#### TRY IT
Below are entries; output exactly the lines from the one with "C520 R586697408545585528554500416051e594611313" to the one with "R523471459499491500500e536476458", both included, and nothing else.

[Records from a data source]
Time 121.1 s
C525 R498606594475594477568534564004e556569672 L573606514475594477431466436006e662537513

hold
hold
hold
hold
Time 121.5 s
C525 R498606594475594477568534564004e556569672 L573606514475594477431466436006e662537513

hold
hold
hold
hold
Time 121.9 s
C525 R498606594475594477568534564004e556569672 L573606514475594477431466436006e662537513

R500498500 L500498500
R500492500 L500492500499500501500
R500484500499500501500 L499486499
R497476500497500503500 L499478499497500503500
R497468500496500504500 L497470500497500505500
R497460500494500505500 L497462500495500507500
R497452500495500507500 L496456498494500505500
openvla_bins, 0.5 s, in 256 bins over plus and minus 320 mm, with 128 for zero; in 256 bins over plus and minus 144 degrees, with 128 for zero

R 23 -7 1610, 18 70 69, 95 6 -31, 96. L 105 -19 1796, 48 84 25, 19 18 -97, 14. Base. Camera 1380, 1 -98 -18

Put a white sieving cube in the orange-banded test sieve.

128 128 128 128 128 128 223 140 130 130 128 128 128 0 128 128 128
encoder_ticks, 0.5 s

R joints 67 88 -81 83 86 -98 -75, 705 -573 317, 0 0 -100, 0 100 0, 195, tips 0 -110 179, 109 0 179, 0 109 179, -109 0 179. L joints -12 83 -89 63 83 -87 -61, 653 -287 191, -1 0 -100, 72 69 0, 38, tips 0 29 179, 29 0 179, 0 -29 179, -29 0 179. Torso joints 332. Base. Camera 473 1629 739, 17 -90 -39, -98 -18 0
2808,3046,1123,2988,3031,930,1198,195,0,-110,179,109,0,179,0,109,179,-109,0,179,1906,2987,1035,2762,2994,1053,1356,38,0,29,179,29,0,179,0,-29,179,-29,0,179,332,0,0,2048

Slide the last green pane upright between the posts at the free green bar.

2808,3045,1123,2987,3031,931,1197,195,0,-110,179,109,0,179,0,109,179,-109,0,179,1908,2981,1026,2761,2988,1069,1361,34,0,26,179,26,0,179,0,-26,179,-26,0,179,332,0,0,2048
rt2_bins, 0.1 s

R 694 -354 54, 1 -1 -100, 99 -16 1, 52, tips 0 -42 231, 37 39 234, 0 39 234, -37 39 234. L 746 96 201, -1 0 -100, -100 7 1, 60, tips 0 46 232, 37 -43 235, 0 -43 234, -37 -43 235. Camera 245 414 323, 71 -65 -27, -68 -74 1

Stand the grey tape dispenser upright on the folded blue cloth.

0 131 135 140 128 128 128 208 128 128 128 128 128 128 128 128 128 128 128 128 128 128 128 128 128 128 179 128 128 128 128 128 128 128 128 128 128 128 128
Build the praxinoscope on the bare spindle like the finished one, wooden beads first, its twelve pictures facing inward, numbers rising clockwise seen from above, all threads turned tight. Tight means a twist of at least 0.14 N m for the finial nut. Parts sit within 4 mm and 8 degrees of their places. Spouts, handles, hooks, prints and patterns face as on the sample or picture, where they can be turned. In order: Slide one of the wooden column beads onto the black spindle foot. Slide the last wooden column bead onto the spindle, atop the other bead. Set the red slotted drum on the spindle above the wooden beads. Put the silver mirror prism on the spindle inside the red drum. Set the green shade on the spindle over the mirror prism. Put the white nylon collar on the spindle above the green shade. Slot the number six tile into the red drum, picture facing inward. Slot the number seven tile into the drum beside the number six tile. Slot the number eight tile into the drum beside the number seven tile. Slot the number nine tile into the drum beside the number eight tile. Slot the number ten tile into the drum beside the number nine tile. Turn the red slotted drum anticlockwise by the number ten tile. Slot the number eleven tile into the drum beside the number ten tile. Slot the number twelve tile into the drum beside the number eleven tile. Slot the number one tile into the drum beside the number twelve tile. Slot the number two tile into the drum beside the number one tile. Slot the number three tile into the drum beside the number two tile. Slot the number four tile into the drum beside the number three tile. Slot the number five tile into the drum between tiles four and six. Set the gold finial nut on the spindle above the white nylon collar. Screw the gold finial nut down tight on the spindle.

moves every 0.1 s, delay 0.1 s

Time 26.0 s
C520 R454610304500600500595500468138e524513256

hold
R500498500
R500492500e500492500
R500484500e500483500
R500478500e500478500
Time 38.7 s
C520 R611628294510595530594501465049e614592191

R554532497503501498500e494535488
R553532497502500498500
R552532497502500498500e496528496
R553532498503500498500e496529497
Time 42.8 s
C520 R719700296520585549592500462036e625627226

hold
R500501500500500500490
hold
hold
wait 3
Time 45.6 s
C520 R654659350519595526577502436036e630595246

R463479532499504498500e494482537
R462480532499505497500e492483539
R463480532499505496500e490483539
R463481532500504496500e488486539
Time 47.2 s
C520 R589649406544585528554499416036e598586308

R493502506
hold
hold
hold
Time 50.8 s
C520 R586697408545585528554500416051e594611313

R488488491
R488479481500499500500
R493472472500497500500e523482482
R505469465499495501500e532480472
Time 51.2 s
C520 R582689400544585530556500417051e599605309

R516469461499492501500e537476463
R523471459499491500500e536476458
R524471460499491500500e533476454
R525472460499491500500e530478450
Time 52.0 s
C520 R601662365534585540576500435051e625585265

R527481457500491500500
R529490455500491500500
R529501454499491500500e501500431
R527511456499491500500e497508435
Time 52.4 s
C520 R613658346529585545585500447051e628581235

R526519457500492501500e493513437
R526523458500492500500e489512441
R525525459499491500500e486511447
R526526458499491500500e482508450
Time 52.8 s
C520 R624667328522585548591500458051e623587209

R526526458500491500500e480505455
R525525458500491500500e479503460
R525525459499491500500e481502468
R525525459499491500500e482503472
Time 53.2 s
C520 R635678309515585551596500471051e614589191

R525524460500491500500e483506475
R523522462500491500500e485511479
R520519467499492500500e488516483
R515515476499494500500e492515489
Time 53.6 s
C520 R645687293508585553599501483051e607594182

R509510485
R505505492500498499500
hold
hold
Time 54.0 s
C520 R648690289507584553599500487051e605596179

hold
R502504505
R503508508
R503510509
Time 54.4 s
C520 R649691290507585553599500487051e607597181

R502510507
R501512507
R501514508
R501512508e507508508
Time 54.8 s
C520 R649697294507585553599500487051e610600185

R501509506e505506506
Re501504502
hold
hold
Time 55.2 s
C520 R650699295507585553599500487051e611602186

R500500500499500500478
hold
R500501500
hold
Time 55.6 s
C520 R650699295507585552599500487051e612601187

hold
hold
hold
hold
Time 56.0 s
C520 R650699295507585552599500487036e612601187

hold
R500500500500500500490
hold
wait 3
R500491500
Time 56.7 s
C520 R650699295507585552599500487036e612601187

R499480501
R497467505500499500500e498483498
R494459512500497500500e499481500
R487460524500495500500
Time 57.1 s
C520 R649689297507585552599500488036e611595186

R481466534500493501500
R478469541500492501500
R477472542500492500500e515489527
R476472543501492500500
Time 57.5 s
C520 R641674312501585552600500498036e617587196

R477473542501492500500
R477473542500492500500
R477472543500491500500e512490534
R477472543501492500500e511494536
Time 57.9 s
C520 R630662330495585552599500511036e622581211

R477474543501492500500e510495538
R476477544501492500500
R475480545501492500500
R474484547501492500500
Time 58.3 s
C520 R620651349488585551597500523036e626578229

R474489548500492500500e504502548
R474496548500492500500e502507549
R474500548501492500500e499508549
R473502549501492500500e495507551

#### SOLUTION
C520 R586697408545585528554500416051e594611313

R488488491
R488479481500499500500
R493472472500497500500e523482482
R505469465499495501500e532480472
Time 51.2 s
C520 R582689400544585530556500417051e599605309

R516469461499492501500e537476463
R523471459499491500500e536476458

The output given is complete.